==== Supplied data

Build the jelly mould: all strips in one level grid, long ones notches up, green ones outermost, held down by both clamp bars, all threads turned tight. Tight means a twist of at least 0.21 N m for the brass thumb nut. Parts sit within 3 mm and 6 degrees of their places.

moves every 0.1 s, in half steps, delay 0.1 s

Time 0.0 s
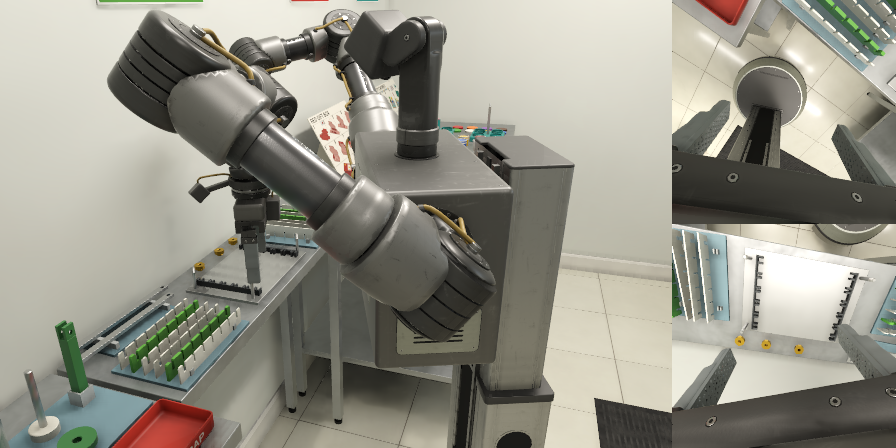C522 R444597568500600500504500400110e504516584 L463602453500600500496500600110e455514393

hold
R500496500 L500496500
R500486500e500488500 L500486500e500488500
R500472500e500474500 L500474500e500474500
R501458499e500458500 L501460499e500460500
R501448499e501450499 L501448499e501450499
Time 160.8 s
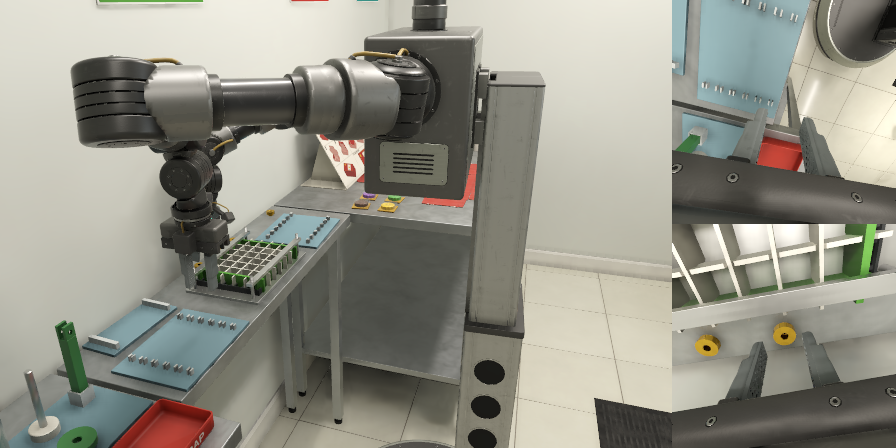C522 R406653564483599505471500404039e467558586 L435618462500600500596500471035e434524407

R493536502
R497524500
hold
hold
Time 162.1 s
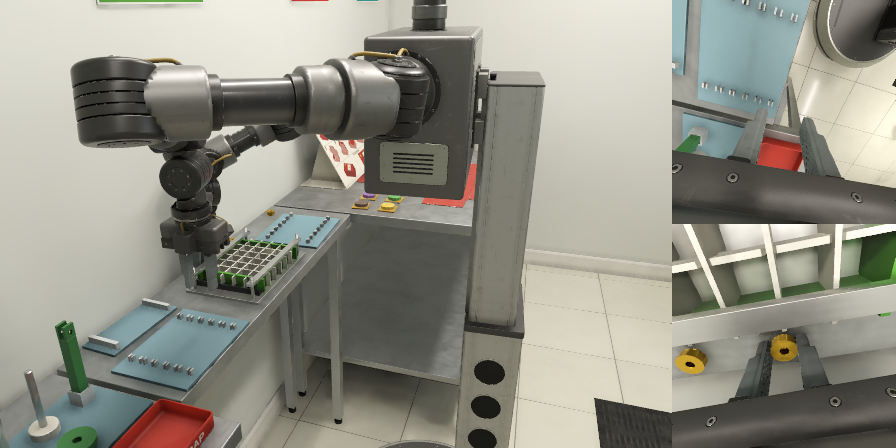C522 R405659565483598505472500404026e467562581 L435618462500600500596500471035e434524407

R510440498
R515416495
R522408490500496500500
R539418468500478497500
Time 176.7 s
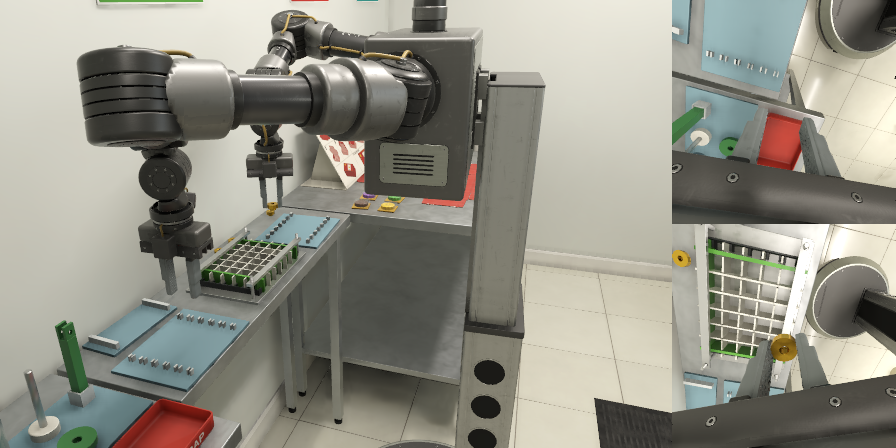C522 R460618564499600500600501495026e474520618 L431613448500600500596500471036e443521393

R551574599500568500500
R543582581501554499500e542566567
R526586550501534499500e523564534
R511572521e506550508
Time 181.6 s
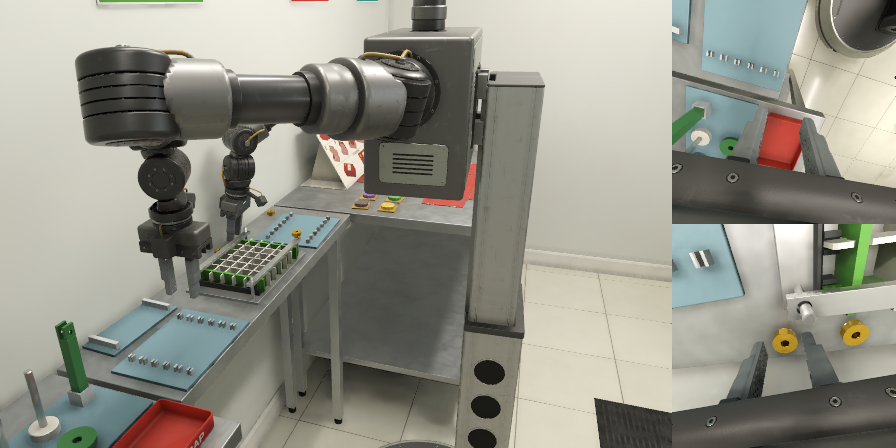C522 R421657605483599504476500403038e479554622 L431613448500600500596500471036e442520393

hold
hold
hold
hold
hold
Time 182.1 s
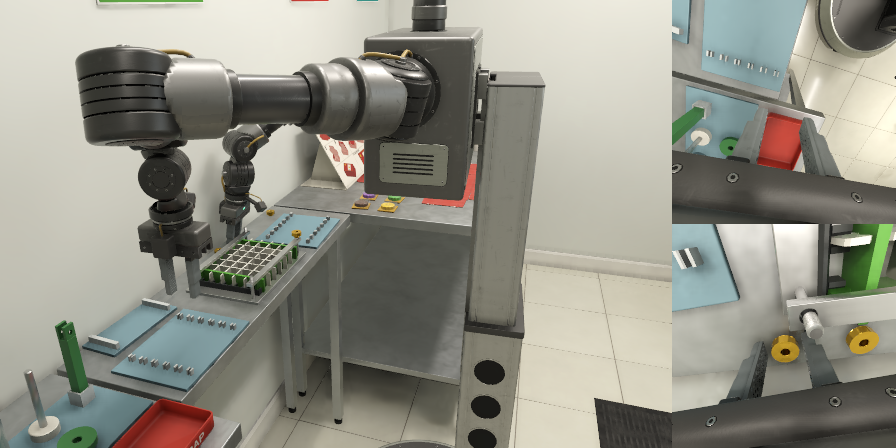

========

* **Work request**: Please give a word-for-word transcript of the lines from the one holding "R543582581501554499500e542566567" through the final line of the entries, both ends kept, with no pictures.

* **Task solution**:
R543582581501554499500e542566567
R526586550501534499500e523564534
R511572521e506550508
Time 181.6 s
C522 R421657605483599504476500403038e479554622 L431613448500600500596500471036e442520393

hold
hold
hold
hold
hold
Time 182.1 s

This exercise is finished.